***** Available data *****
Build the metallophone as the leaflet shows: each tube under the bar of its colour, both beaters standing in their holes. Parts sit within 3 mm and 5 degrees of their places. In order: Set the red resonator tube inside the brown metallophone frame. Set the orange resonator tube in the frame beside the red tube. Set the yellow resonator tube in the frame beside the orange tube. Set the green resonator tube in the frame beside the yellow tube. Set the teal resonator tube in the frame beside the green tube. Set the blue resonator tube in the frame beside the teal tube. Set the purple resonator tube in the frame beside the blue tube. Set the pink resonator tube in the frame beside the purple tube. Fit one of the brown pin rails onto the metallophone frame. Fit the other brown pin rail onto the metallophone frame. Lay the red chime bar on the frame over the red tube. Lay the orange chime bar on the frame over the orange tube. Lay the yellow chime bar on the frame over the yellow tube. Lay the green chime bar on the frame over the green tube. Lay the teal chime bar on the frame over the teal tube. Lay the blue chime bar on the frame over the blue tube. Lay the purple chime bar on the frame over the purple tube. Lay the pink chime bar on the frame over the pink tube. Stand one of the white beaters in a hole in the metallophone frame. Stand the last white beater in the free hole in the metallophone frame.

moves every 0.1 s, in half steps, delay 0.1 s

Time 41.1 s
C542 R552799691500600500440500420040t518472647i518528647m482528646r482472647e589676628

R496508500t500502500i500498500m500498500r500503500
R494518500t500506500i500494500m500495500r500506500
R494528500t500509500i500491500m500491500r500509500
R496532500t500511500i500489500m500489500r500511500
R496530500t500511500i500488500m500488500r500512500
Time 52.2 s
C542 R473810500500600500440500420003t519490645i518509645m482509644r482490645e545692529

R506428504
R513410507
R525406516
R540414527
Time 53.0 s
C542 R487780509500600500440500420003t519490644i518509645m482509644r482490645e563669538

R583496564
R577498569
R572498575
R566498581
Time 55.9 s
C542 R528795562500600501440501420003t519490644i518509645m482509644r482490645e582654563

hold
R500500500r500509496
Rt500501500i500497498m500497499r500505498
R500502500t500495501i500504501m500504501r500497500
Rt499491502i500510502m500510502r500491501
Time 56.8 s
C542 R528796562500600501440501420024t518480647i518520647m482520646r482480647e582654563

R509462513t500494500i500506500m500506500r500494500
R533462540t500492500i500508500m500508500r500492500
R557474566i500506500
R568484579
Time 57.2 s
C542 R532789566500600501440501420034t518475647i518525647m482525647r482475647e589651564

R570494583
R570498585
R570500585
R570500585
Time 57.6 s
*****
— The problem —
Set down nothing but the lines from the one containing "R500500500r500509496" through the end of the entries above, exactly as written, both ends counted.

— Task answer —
R500500500r500509496
Rt500501500i500497498m500497499r500505498
R500502500t500495501i500504501m500504501r500497500
Rt499491502i500510502m500510502r500491501
Time 56.8 s
C542 R528796562500600501440501420024t518480647i518520647m482520646r482480647e582654563

R509462513t500494500i500506500m500506500r500494500
R533462540t500492500i500508500m500508500r500492500
R557474566i500506500
R568484579
Time 57.2 s
C542 R532789566500600501440501420034t518475647i518525647m482525647r482475647e589651564

R570494583
R570498585
R570500585
R570500585
Time 57.6 s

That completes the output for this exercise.